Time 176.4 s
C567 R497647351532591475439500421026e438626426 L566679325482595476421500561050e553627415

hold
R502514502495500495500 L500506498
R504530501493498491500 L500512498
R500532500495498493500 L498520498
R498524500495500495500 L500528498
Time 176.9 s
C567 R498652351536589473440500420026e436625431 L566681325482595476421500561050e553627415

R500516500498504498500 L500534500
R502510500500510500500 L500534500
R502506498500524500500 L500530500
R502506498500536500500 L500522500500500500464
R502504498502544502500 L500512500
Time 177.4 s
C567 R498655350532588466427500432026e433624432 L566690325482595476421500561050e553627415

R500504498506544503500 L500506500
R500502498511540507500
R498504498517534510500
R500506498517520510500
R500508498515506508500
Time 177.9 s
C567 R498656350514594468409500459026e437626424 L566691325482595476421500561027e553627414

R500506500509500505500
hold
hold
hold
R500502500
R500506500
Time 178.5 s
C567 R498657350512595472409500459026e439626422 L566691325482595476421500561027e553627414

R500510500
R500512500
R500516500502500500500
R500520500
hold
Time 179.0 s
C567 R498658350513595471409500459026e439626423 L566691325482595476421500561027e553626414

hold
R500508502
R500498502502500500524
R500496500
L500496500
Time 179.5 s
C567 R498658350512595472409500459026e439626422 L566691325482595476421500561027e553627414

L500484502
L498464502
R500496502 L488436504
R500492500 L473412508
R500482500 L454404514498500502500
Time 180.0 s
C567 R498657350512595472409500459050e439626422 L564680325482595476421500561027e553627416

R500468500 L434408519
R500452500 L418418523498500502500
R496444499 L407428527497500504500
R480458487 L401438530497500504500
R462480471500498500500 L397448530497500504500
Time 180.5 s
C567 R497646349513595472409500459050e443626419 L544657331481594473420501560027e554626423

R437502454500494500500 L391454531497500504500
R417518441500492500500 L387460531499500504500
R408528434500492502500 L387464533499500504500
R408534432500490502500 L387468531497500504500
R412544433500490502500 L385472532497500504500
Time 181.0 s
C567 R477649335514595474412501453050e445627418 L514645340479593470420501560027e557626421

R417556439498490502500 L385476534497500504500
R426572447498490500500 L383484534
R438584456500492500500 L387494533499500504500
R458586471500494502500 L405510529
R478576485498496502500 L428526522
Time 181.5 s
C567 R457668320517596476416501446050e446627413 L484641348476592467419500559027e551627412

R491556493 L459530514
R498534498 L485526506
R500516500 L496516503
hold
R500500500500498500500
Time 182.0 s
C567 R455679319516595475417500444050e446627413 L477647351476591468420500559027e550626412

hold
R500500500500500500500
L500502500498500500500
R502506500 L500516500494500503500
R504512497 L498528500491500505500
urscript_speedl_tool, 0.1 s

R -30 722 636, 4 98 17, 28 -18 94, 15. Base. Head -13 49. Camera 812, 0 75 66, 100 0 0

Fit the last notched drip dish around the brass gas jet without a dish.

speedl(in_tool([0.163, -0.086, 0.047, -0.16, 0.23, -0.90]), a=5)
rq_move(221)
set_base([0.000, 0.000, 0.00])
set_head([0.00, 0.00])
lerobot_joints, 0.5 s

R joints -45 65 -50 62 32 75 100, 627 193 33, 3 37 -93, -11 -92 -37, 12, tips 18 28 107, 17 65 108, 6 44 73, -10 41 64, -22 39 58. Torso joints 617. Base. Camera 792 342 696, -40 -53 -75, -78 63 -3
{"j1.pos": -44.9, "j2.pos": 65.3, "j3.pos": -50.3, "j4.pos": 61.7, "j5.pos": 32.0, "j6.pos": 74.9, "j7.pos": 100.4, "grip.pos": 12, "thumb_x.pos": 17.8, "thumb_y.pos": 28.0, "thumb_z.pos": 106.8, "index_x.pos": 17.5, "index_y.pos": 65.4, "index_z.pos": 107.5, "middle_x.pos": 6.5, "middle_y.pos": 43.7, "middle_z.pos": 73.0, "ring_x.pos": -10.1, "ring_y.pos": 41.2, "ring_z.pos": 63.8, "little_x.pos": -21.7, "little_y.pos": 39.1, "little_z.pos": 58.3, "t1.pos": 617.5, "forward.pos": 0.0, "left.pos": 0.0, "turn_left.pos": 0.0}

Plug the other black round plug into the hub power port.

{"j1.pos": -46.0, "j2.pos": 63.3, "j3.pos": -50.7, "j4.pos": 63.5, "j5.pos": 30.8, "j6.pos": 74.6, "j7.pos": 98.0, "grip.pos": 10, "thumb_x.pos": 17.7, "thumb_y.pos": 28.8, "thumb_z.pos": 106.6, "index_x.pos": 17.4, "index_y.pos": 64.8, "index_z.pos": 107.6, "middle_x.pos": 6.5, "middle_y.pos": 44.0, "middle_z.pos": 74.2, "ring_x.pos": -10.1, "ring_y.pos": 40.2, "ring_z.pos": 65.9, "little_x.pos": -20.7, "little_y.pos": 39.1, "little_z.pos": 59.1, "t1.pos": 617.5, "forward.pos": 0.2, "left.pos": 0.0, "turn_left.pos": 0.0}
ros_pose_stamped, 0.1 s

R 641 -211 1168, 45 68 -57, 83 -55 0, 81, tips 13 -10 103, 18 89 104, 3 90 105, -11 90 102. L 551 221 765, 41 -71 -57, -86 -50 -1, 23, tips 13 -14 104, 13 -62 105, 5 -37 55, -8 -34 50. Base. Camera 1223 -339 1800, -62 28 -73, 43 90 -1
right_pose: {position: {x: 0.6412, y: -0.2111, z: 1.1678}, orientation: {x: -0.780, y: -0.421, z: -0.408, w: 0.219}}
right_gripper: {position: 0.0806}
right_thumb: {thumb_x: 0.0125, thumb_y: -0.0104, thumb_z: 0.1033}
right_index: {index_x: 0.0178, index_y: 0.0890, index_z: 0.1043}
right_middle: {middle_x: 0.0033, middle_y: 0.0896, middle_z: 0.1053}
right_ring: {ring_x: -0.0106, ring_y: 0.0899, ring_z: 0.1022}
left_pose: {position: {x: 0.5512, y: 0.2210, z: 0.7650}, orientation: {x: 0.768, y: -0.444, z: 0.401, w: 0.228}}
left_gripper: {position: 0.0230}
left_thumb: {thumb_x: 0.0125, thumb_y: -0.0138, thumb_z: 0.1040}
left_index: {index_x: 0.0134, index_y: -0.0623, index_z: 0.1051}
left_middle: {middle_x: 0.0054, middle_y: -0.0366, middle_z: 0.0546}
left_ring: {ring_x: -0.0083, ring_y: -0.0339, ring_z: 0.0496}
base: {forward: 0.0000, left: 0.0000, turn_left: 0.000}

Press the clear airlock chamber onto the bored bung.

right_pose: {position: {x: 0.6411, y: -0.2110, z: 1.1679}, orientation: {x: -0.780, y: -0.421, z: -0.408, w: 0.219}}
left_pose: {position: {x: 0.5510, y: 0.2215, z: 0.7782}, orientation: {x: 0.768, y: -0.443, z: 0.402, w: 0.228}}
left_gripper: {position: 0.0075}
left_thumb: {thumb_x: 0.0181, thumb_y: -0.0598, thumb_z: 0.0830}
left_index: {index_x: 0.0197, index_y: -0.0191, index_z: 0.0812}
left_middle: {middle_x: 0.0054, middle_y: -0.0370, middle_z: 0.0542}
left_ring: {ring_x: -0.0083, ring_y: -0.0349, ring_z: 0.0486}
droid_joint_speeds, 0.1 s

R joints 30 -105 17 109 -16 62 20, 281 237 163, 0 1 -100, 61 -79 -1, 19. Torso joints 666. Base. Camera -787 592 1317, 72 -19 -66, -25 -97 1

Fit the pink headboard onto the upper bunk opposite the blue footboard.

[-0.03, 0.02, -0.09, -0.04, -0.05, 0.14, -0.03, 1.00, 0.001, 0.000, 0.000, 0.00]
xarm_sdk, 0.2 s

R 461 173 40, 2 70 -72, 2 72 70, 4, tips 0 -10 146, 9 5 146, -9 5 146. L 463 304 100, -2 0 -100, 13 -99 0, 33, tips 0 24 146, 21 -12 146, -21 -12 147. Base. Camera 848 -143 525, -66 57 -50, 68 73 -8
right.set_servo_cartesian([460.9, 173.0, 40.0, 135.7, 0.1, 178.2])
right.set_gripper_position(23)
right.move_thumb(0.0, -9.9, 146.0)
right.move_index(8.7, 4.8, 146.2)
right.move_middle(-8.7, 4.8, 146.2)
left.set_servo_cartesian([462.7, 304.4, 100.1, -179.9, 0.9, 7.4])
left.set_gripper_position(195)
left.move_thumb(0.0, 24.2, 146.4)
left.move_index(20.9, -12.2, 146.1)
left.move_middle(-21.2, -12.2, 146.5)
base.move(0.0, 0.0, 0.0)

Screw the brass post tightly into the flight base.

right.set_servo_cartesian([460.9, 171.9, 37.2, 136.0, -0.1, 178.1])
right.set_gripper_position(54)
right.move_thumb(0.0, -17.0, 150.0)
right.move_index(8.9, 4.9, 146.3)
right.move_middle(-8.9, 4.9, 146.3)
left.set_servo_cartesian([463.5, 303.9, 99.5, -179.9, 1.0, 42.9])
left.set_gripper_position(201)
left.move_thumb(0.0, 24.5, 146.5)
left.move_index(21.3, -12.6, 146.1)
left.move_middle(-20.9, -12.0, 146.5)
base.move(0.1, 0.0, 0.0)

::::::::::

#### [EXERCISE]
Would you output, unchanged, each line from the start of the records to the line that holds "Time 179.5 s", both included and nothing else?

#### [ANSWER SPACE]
Time 176.4 s
C567 R497647351532591475439500421026e438626426 L566679325482595476421500561050e553627415

hold
R502514502495500495500 L500506498
R504530501493498491500 L500512498
R500532500495498493500 L498520498
R498524500495500495500 L500528498
Time 176.9 s
C567 R498652351536589473440500420026e436625431 L566681325482595476421500561050e553627415

R500516500498504498500 L500534500
R502510500500510500500 L500534500
R502506498500524500500 L500530500
R502506498500536500500 L500522500500500500464
R502504498502544502500 L500512500
Time 177.4 s
C567 R498655350532588466427500432026e433624432 L566690325482595476421500561050e553627415

R500504498506544503500 L500506500
R500502498511540507500
R498504498517534510500
R500506498517520510500
R500508498515506508500
Time 177.9 s
C567 R498656350514594468409500459026e437626424 L566691325482595476421500561027e553627414

R500506500509500505500
hold
hold
hold
R500502500
R500506500
Time 178.5 s
C567 R498657350512595472409500459026e439626422 L566691325482595476421500561027e553627414

R500510500
R500512500
R500516500502500500500
R500520500
hold
Time 179.0 s
C567 R498658350513595471409500459026e439626423 L566691325482595476421500561027e553626414

hold
R500508502
R500498502502500500524
R500496500
L500496500
Time 179.5 s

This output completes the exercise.